I have to admit that I'd never had any particular interest in JavaScript "superset-style" languages. I've loved JavaScript since I first understood how its base features: prototypes, object expansion and closures worked, and as over the years it has been getting more and more features, I'd never seen the point of moving to one of these "compile to javascript" languages (CoffeeScript, TypeScript...). With this in mind, my only reason to learn TypeScript seemed to be that it's becoming almost compulsory in some environments.
Well, I have to say that I'm amazed.
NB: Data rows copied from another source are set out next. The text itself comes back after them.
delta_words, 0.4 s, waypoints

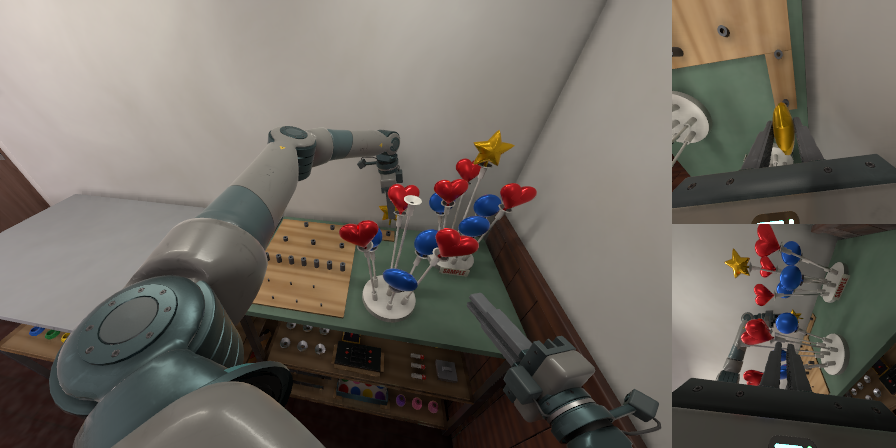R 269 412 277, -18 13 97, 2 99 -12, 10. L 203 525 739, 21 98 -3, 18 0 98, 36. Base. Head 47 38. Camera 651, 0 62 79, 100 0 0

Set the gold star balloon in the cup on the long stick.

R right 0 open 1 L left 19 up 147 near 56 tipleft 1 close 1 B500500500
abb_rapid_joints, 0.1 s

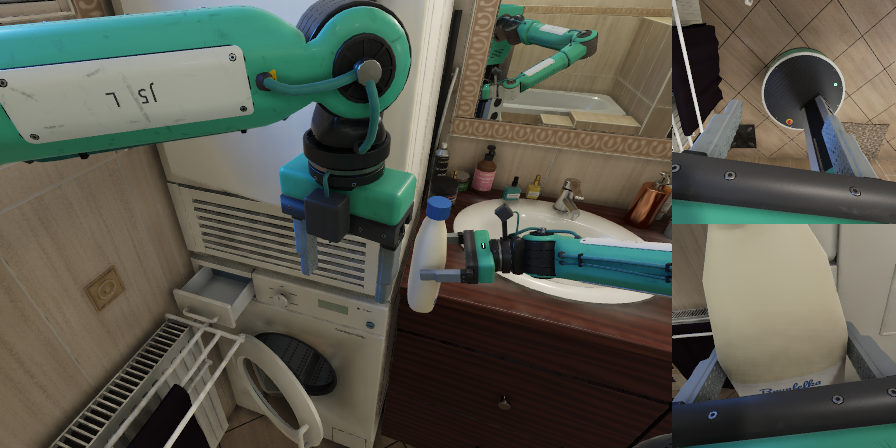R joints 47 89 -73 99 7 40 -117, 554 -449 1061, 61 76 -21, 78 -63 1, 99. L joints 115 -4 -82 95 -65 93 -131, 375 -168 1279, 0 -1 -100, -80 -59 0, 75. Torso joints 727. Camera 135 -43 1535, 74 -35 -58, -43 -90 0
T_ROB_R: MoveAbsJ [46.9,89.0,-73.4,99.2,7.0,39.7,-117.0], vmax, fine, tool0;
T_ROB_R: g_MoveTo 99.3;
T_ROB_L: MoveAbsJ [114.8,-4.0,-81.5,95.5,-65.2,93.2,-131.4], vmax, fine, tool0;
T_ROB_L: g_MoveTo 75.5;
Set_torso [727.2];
The first beautiful surprise is that as it incorporates all the last-generation ES features, you can just use it as a "javascript version X" to "javascript version X-n" compiler. In that sense it's a nice replacement for Babel.js. It's interesting for example to see the different compiled code of a source that uses async/await. Compiling to es2016 will use a generator, compiling to es2017 will directly use async/await. Apart from this, some people will just use it as if it just were a sort of statically-typed Javascript.
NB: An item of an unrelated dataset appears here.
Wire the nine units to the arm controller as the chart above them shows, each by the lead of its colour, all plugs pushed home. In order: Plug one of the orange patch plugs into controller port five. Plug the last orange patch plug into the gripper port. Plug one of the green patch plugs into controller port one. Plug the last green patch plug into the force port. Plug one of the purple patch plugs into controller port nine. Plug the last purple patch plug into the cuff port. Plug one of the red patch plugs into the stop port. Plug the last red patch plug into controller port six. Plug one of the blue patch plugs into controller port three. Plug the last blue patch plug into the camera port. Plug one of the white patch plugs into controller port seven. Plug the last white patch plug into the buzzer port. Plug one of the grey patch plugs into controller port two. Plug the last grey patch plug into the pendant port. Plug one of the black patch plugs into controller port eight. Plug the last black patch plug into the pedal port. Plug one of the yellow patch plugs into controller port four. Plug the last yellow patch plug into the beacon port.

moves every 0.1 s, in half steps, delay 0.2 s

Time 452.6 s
This statically-typed vision is pretty limiting. You can use the language like that if you want, but indeed the "typing discipline" used by TypeScript is much more than that. You'll read in several places that TypeScript uses Duck Typing, well, from my understanding this is not correct, it uses Structural Typing. Even the TypeScript documentation does not seem to care and uses both terms as synonymous here, so I'll try to explain how I see the difference between both terms. It's normally said that Structural Typing is Compile-time Duck Typing, but I think the thing is a bit more complex. This article quite a bit of light on it.
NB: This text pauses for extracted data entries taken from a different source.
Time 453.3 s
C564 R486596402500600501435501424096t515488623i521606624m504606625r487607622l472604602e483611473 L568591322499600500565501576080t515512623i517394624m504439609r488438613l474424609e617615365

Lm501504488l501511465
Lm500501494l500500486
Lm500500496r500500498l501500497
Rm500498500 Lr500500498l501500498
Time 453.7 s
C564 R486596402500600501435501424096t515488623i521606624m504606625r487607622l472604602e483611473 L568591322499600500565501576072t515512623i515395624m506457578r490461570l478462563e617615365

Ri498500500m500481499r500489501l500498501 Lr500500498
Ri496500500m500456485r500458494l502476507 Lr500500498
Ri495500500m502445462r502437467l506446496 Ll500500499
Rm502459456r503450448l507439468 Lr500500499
Duck Typing. Duck Typing (like in JavaScript) only cares about the properties or methods that you are accessing (or will be accessing) at runtime. You don't define contracts (specify the type of an argument or variable), you just try to access to a property/method and if it fails you get an error. This is normally done at runtime and that's why we associate Duck Typing with dynamic languages, but it seems there are languages which compilers can do these checks at compile time: C++ and D templates
Structural Typing. This has been a pretty interesting discovery for me. You define contracts (for example the type of arguments to your method) and these contracts are checked at compile-time. In TypeScript you define these contracts via classes, interfaces or just via inline type definitions. The important thing is that contrary to what is done in C# or Java, in order to verify that contract the compiler will not check if the object is an instance of a class in which type hierarchy you can find the class or interface of the contract (this is called nominal typing, because you are checking type names). What the TypeScript compiler does is checking Type compabiliby by checking the shape (structure) of the object with the shape defined by the class or interface. If the shape matches (the object has the requested methods and properties), the contract is fullfilled, regardles of the names of the types in that object type hierarchy.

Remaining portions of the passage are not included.